Re/Max Holdings, Inc. presented at Bank of America’s Stock Conference on Tuesday. Company presenters were Dave Metzger, COO and CFO, and Peter Crowe, vice president of investor relations. The presentation and accompanying breakout session provided insights into the company s growth strategies, outlook for the housing market in general, and uses of free cash flow. In terms of the housing market, management commented that the last five months have shown pieces of positive momentum followed by times of slowness, which, in our view, is about as expected following first-quarter results.
Management commented, however, that it remains relatively optimistic as it relates to recent rises in existing home inventory (currently at roughly 5.9 months, which is closer to a normal market than at any point in recent memory), which should lead to greater transactions in coming quarters. More specifically, management highlighted its expectations for the third and fourth quarters of this year to show gradual improvements, with 2015 identified as the year the market moves to a better spot for more sustainable growth.

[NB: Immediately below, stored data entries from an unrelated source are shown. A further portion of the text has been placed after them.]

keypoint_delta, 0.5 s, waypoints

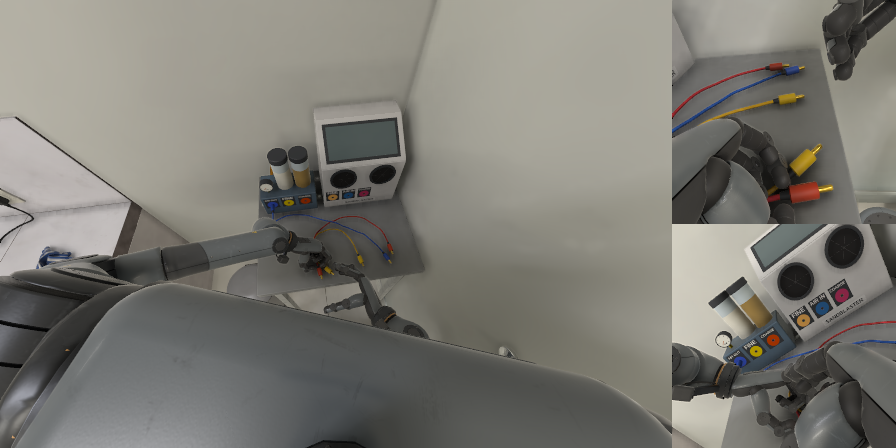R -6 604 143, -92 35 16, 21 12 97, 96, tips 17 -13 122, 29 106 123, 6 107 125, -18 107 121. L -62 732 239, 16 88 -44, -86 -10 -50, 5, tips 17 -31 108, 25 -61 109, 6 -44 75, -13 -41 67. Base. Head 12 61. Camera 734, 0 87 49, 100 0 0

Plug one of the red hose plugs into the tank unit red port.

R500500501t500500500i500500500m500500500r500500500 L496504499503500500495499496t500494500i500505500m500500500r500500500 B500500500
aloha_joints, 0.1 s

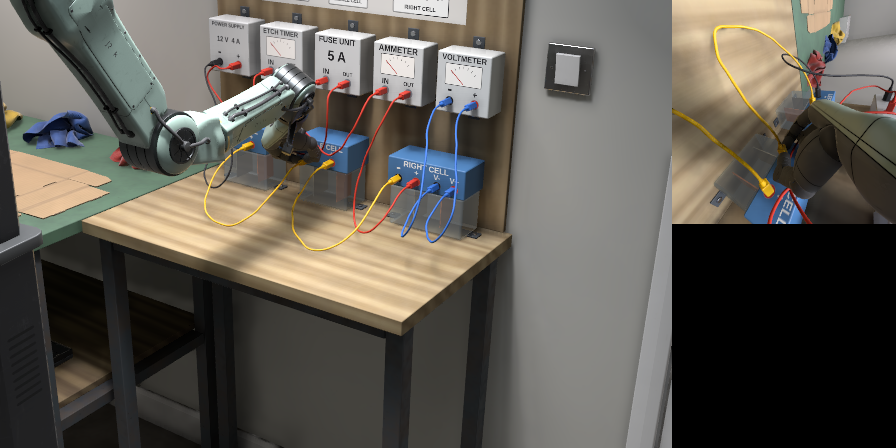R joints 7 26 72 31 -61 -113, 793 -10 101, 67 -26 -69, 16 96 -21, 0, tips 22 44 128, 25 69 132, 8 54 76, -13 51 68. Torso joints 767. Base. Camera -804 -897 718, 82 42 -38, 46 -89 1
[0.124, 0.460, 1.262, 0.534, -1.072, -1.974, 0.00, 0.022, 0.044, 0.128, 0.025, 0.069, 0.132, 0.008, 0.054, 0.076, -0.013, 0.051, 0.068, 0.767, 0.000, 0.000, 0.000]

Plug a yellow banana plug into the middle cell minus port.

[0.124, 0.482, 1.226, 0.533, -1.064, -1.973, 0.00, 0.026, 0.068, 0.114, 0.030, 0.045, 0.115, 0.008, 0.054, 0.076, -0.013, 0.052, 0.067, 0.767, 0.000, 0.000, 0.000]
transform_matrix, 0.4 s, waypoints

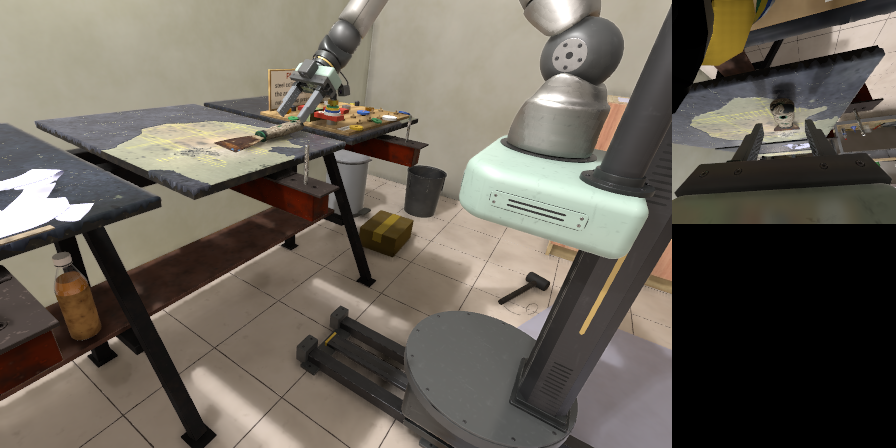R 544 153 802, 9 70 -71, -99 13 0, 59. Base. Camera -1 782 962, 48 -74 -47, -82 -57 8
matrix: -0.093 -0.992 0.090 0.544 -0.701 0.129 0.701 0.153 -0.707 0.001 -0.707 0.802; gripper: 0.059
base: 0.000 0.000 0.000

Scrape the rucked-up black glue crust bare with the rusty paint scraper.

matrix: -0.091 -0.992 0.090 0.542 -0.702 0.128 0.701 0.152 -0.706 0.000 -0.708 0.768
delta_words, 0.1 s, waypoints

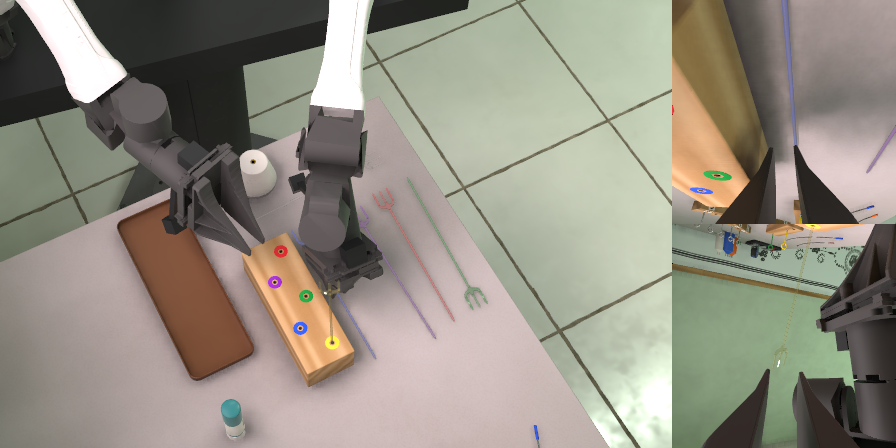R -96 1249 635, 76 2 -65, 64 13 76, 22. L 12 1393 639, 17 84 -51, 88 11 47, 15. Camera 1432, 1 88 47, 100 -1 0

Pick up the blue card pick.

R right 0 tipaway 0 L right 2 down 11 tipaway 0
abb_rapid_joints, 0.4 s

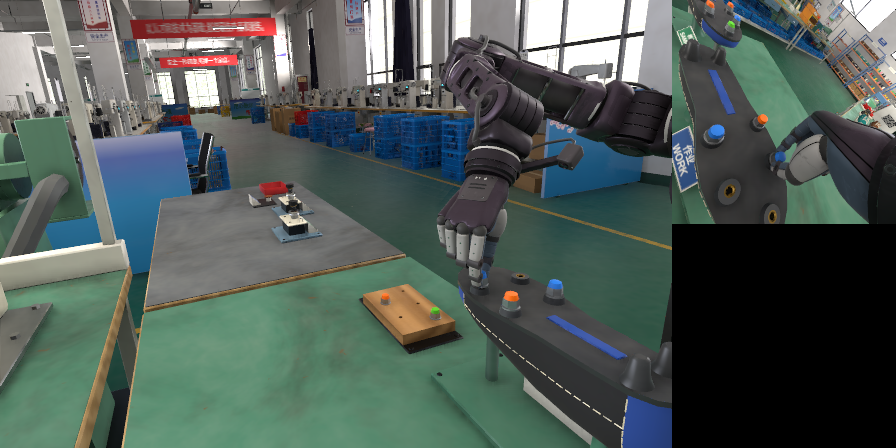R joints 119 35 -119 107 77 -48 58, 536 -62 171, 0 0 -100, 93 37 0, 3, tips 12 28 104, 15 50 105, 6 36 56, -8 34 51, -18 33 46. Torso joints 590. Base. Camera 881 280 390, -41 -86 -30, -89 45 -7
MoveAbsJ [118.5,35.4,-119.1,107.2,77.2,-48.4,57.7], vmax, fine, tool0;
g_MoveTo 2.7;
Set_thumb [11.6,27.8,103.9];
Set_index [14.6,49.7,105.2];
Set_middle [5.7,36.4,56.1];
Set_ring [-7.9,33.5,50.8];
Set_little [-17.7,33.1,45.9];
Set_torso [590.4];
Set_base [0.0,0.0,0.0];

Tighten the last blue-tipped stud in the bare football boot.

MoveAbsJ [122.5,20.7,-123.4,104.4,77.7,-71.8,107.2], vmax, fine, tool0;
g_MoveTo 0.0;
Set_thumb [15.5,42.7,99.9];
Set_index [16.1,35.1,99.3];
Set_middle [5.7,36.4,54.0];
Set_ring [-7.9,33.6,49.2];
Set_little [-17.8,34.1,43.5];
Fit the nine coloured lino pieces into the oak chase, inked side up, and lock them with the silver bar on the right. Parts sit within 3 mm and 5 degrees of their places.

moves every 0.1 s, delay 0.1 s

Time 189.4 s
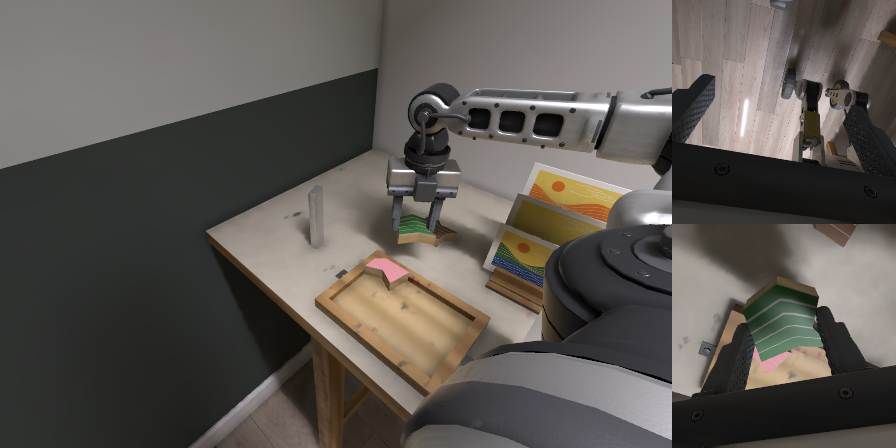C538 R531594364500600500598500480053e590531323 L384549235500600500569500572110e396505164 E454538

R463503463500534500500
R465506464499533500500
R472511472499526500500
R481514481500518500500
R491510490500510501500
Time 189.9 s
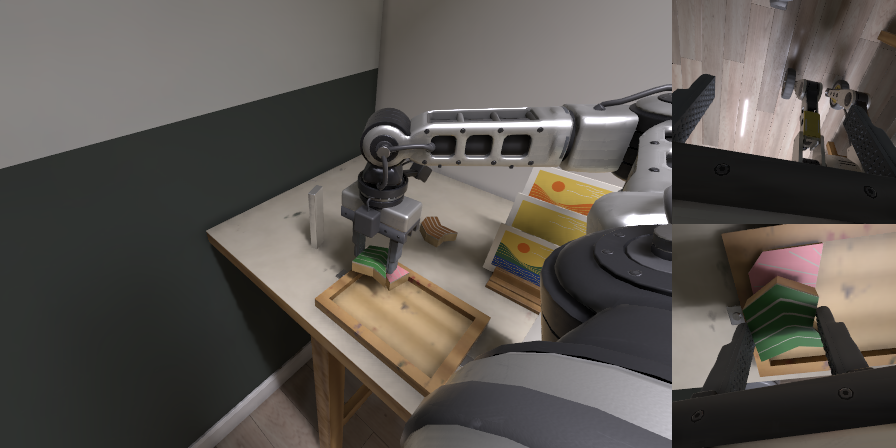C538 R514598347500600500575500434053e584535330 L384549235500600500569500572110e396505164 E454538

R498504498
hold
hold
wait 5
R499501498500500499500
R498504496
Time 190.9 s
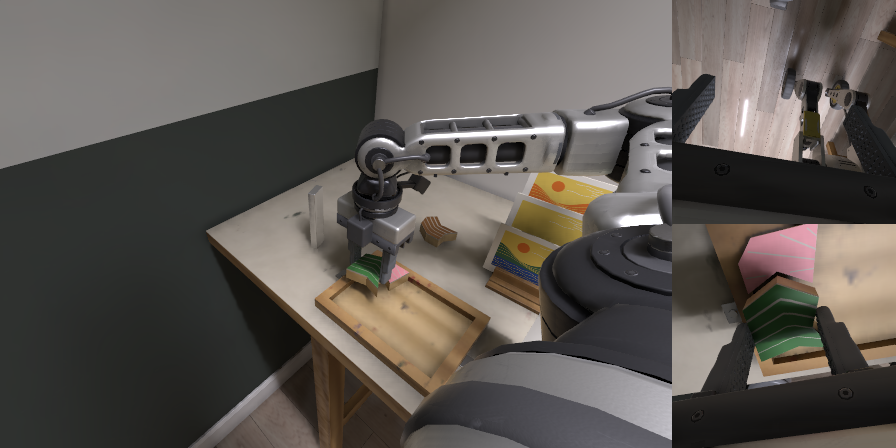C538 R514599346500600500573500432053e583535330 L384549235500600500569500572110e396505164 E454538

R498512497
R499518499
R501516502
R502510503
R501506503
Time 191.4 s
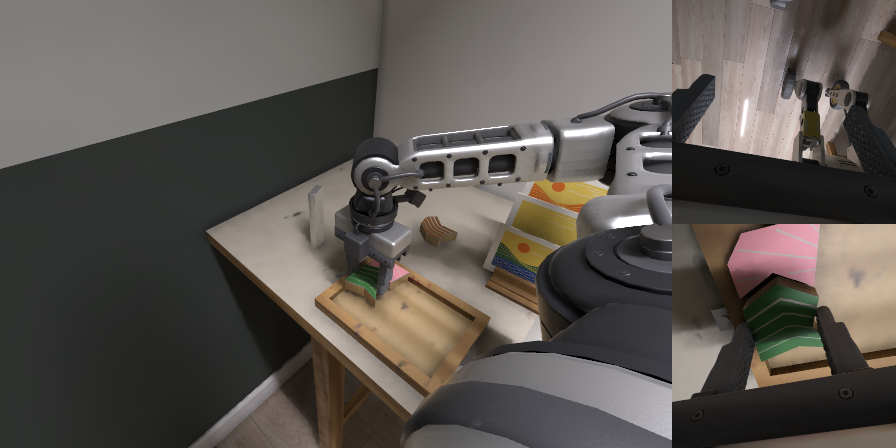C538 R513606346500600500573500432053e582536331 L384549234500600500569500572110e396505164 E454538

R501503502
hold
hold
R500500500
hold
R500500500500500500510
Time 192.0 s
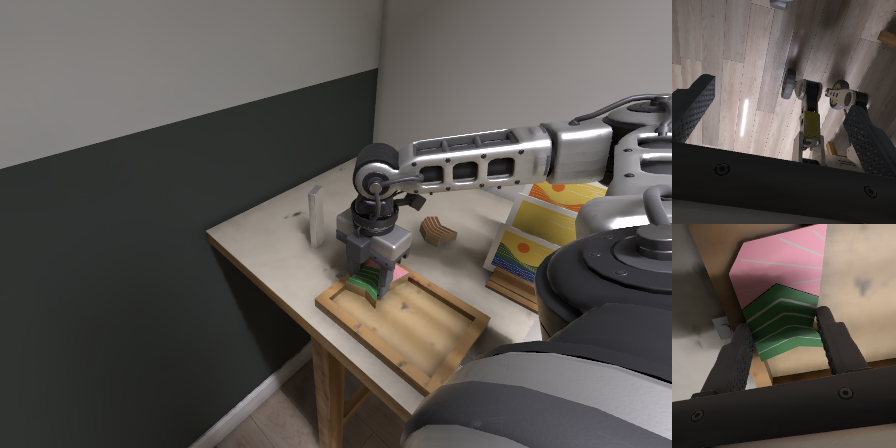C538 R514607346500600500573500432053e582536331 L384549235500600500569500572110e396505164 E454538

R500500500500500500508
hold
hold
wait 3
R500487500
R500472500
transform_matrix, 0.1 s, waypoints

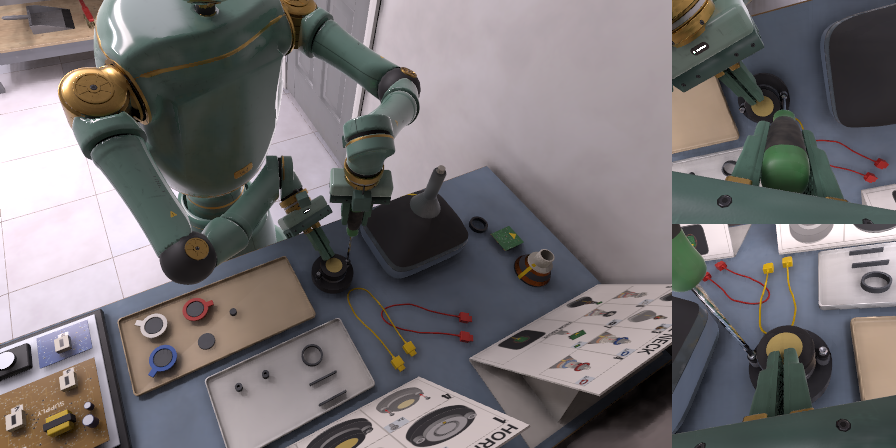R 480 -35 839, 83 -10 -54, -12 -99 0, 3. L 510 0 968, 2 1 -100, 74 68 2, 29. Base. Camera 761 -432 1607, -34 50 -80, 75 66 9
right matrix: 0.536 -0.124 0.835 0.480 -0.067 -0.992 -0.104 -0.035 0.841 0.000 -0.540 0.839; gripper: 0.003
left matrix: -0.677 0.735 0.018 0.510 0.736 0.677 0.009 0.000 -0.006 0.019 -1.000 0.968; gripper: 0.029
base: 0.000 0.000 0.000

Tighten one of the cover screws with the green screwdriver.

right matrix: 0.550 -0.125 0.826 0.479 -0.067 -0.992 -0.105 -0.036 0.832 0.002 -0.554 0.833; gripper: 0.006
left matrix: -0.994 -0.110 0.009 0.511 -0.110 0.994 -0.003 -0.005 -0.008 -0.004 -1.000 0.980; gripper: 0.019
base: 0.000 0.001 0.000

We view this as consistent with most expectations, but at the very least, a mild positive because it suggests market activity has likely bottomed with future quarters showing the path to a more sustainable recovery. In the context of a derivative, we view Re/Max s commentary on agent recruitment, market volumes, and 2015 expectations, as a mild positive for Realogy (RLGY $36.69; Outperform). More specifically, Re/Max, in our opinion, provided in greater detail its strategy of reacquiring independent regions and how these uses of capital can reinvigorate revenue and margin growth for the company.
Re/Max sounded a bit more optimistic as it relates to continuing conversations with current owners of independent regions as the housing market looks to be entering a multiyear period of sustained growth and current owners look to sell because of health, retirement, and other issues. We suspect Re/Max is constantly evaluating its repurchase options by having conversations with independent owners on a consistent basis, and with the company now newly public, we believe there is a higher likelihood than not that some of these conversations are moving relatively faster than they would have if Re/Max were still a private company.